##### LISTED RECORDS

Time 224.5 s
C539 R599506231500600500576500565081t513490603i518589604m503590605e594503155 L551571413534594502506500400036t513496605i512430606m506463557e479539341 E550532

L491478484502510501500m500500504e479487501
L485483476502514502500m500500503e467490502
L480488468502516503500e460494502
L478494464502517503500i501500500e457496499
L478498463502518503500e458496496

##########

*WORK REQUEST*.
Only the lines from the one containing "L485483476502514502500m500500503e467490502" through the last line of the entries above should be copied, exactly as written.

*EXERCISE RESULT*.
L485483476502514502500m500500503e467490502
L480488468502516503500e460494502
L478494464502517503500i501500500e457496499
L478498463502518503500e458496496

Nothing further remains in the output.